Confessions of a justified camper
A little while ago, Paul Coxon wrote a blog post querying the long term viability of unconferences in the public sector. I didn’t respond, because I felt I couldn’t do so without sounding defensive and chippy.
This evening, the weekly Twitter chat, #lgovsm, was based on Paul’s ideas. I did decide to involve myself, and it turned out that everything I said was defensive and chippy. Ah well.
Paul’s basic point is that there are a lot of unconference type events going on – perhaps too many – and that this saturation means people will soon get annoyed that they don’t get enough out of all these events, all these Saturdays that they have to give up and so the ‘movement’ will implode and the sector will be no better off.
I think my issue here is not necessarily with what Paul is saying – he is of course perfectly entitled to his opinions. Nor am I touchy about criticism of these events – after all, I am only vaguely responsible for two a year, and there’s usually some critique of them afterwards, which doesn’t tend to bother me.
Instead, I think Paul is perhaps criticising a group of events – and I can only speak for the ones I am involved with of course – against a set of criteria (ROI, measurable outcomes etc) that we never aimed to meet – which strikes me as being a trifle unfair.
Unconferences for me are social learning events. People learn from each other.
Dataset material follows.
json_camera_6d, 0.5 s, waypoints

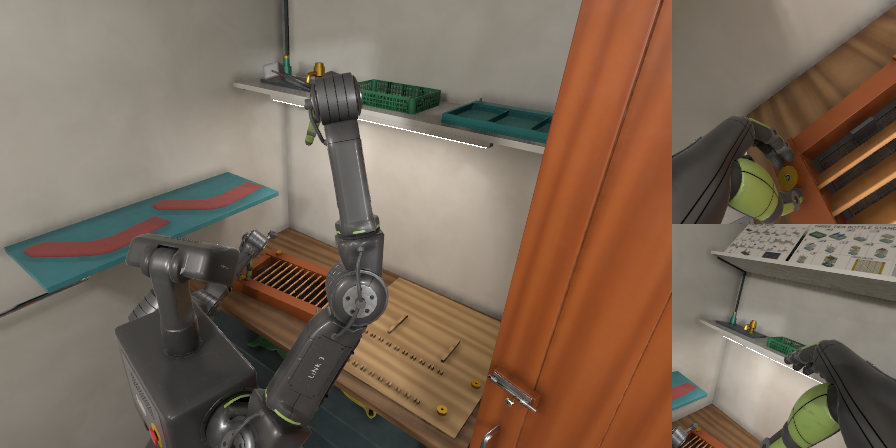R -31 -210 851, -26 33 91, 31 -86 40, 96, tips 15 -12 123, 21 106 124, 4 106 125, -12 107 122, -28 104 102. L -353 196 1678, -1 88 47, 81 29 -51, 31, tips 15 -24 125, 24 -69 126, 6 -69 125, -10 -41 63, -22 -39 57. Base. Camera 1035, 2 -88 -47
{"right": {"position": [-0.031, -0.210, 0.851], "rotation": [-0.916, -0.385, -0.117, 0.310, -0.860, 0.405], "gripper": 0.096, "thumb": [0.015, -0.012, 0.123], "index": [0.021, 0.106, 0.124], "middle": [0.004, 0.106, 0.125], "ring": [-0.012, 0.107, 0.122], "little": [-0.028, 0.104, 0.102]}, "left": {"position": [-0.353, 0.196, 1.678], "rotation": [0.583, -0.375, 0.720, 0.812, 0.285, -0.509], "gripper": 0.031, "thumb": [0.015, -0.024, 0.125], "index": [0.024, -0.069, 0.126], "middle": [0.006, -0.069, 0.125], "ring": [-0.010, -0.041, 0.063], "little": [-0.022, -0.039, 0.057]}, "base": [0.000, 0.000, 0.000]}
But it’s just one type of learning event, and there’s room for many. I get involved in traditional conferences too, and they can be extremely valuable when done well (e.g. when they have me speaking at them).
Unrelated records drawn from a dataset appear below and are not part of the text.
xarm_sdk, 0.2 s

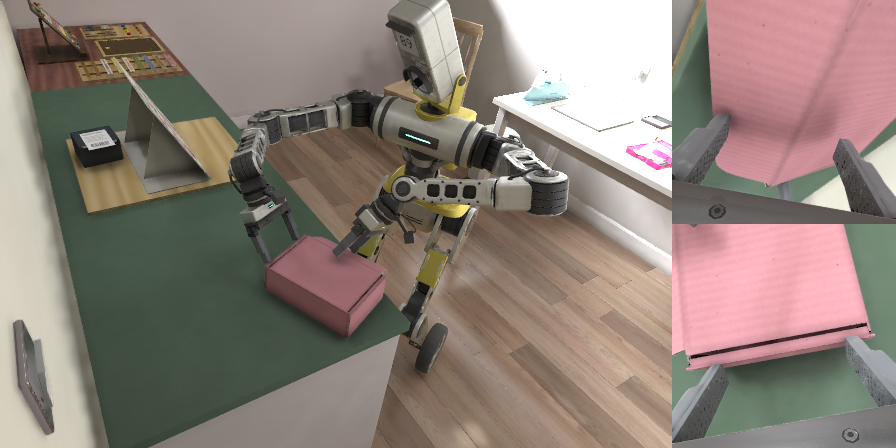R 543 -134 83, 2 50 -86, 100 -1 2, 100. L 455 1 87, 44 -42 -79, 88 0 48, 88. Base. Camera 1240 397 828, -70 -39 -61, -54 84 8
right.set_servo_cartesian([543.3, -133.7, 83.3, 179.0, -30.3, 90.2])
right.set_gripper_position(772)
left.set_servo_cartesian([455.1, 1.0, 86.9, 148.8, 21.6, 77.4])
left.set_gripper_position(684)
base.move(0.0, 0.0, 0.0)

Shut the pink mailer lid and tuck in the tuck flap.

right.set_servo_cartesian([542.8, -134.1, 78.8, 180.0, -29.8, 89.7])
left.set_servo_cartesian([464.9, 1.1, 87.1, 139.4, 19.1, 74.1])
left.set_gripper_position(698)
So here’s a quick overview of how I see this stuff and why I think that some of the things Paul is talking about don’t matter for me all that much.
1. When I am involved in these things, I have no objectives other than people turn up, sessions are pitched, people talk to one another and there is plenty of smiling. That’s it. Others may have their own outcomes in mind – good for them!
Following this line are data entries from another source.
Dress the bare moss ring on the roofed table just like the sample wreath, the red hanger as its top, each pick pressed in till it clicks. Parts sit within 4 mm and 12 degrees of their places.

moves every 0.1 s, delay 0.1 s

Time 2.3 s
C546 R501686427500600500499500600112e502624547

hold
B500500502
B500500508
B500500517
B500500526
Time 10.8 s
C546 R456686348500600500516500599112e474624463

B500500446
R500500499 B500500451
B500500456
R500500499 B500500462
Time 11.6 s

2. The content of the event is of course driven by the attendees and that can have variable results. I’ve attended some sessions at ‘camps that were frankly rubbish. I’ve attended others that were simply a room of people telling one another how great they are. The point is that I could leave, and I did.
The other point is that if people want to spend time discussing how great they are then of course that’s fine and I am delighted to have provided a space for them to do that in.
3. The echo chamber argument is true to a certain extent and not in another. The attendance of the events I am involved in grows all the time and there’s roughly a 50% churn in attendees each time. So new people come, veterans come, and they all add what they feel comfortable with. There’s a lot of agreement, because it’s a self selecting group – and again, that’s fine. But it’s not true to say it is a load of continual back-slapping, because it isn’t. There is debate and disagreement – albeit very polite debate and disagreement.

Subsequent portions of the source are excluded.